What is the actual tradeoff, and when does each structure win?
The Structures
B-trees store data in a balanced tree of fixed-size pages, typically 8KB in PostgreSQL. An UPDATE modifies the page in place after finding it via the tree. Reads are efficient: traverse from root to leaf, read the page. Writes require finding the right page, potentially splitting it (causing write amplification), and updating parent pointers. B-trees are random-write structures — every update touches disk in place.
LSM trees never update in place. Writes go to an in-memory buffer (memtable), which is periodically flushed to an immutable sorted file (SSTable) on disk. Reads must check the memtable and potentially multiple SSTable levels to find the current version. Background compaction merges SSTables, reclaiming space and reducing the number of levels to check.
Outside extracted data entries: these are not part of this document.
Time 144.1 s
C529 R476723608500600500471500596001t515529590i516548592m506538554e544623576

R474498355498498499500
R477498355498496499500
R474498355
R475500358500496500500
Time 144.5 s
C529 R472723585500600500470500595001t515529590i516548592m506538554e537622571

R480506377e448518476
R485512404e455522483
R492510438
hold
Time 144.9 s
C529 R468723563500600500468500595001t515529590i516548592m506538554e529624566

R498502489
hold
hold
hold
LSM trees are sequential-write structures — disk writes are always sequential appends.
B-tree read: O(log n) — traverse tree, read page
B-tree write: O(log n) — find page, modify in place (random I/O)
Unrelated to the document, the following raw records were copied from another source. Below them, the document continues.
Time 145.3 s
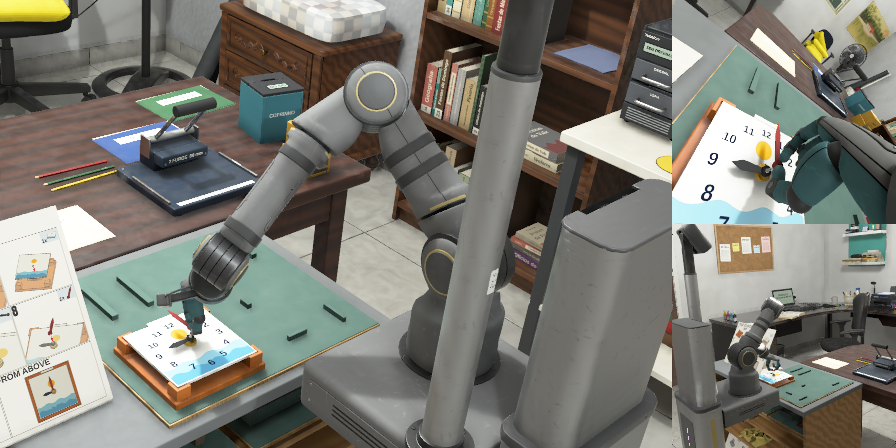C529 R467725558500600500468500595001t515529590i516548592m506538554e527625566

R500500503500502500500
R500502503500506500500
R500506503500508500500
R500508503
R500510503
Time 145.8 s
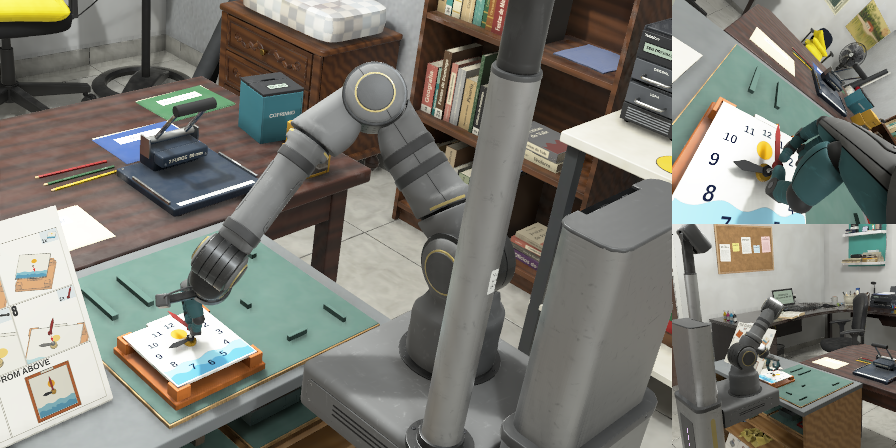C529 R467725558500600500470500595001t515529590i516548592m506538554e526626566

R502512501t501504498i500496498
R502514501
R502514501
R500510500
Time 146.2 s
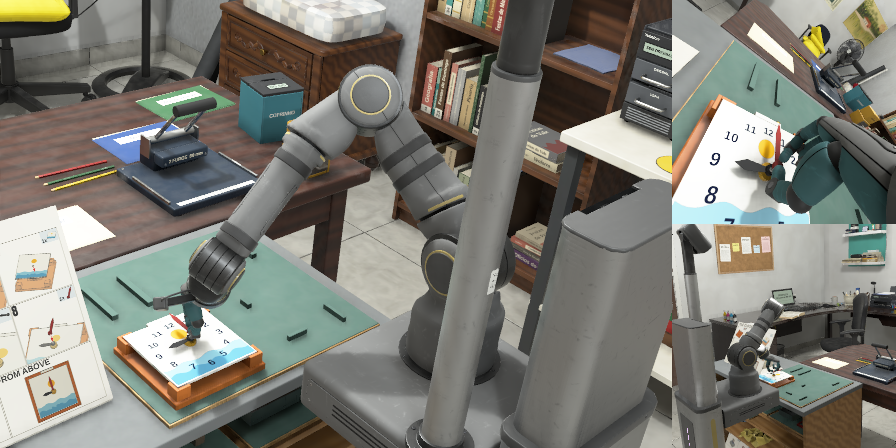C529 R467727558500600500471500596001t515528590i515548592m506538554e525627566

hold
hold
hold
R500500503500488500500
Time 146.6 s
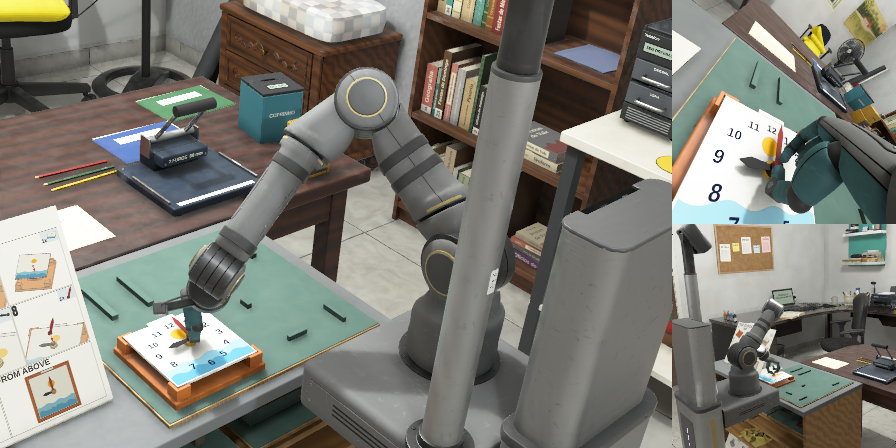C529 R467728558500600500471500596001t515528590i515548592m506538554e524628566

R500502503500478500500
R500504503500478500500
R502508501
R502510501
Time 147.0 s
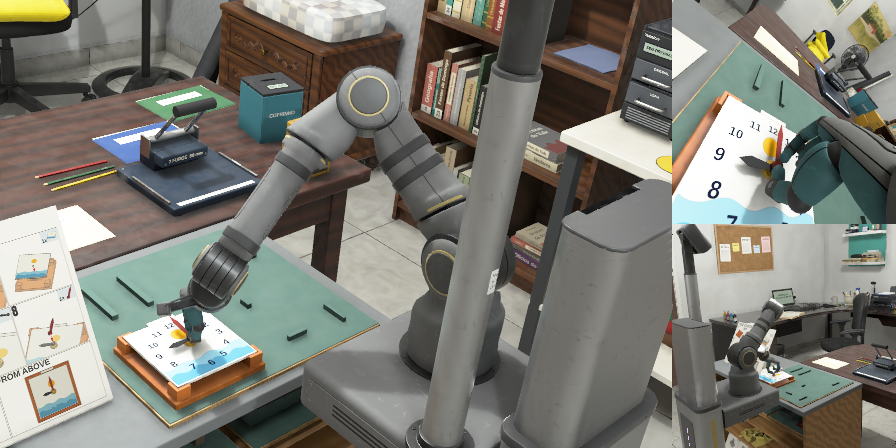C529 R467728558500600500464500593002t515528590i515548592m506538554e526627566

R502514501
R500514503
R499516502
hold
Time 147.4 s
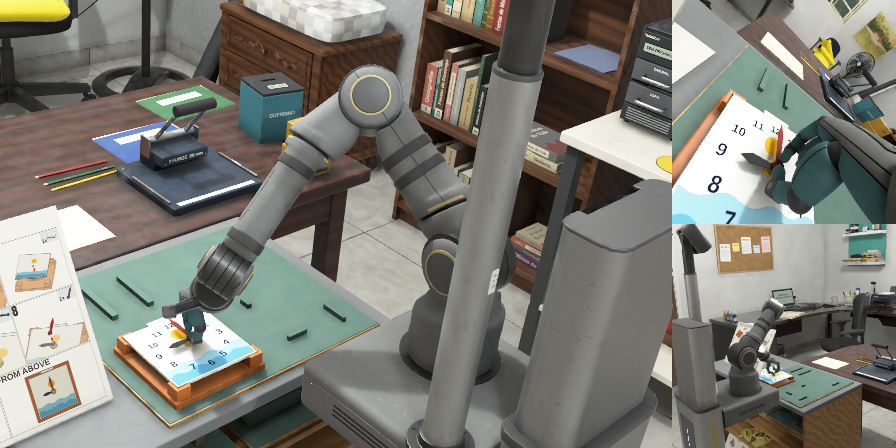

LSM write: O(1) amortized — append to memtable, flush sequentially
LSM read: O(L) — check L levels of SSTables for latest version
| Attribute | B-tree | LSM tree |
|---|---|---|
| Write path | Random in-place page modification | Sequential append to memtable → SSTable flush |
| Read path | Tree traversal, one disk read at leaf | Multi-level SSTable scan (read amplification) |
| Write throughput | Good for balanced workloads | Excellent; consistently low write latency |
| Read throughput | Excellent for point lookups and range scans | Moderate; degrades as SSTable level count grows |
| Space overhead | Fragmentation accumulates; autovacuum reclaims | Space amplification during compaction windows |
| Background work | Autovacuum, checkpoint, bgwriter | Compaction (CPU and I/O intensive at peak) |
| Best workload | OLTP: balanced reads/writes, point lookups, range scans | Write-heavy: IoT, time-series, event streams |
| Databases | PostgreSQL, MySQL InnoDB, Oracle, SQLite | Cassandra, RocksDB, HBase, FoundationDB |
In Practice
PostgreSQL’s documented design uses heap files with B-tree indexes. The B-tree is the correct structure for OLTP workloads with balanced reads and writes, point lookups, and range scans. PostgreSQL’s MVCC model (dead tuples in the heap) means writes also accumulate page fragmentation that autovacuum must reclaim — the cost of in-place updates.
Cassandra’s documented design uses an LSM tree (via SSTables). Cassandra is optimized for write-heavy workloads: time-series, IoT, event streams, and any pattern where writes vastly outnumber reads. The tradeoff is that reads are more expensive (scanning multiple SSTables), and compaction consumes I/O bandwidth during which read latency can increase.
Where It Breaks
| Workload | B-tree result | LSM result |
|---|---|---|
| High write throughput | Write amplification; page splits; fragmentation | Sequential append; consistent write latency |
| Point lookups (read-heavy) | Fast; single tree traversal | Slower; must check multiple SSTable levels |
| Range scans | Fast; sorted pages | Moderate; sorted within SSTables, merge across levels |
| Compaction pressure | Autovacuum reclaims dead tuples continuously | Background compaction spikes I/O; read latency degrades |
What to Do Next
- Problem: Operating a write-heavy workload on a B-tree engine or a read-heavy workload on an LSM engine produces predictable performance degradation that cannot be tuned away.
- Solution: Classify your workload by read/write ratio, access pattern (point vs range), and acceptable latency variance before selecting an engine.
- Proof: On a B-tree database, measure write amplification via
pg_stat_bgwriter; on an LSM database, measure read amplification via SSTable level counts in the engine’s metrics. - Action: Identify your top three most write-intensive tables today and measure their dead tuple ratio — that is the B-tree’s write tax showing up as storage overhead.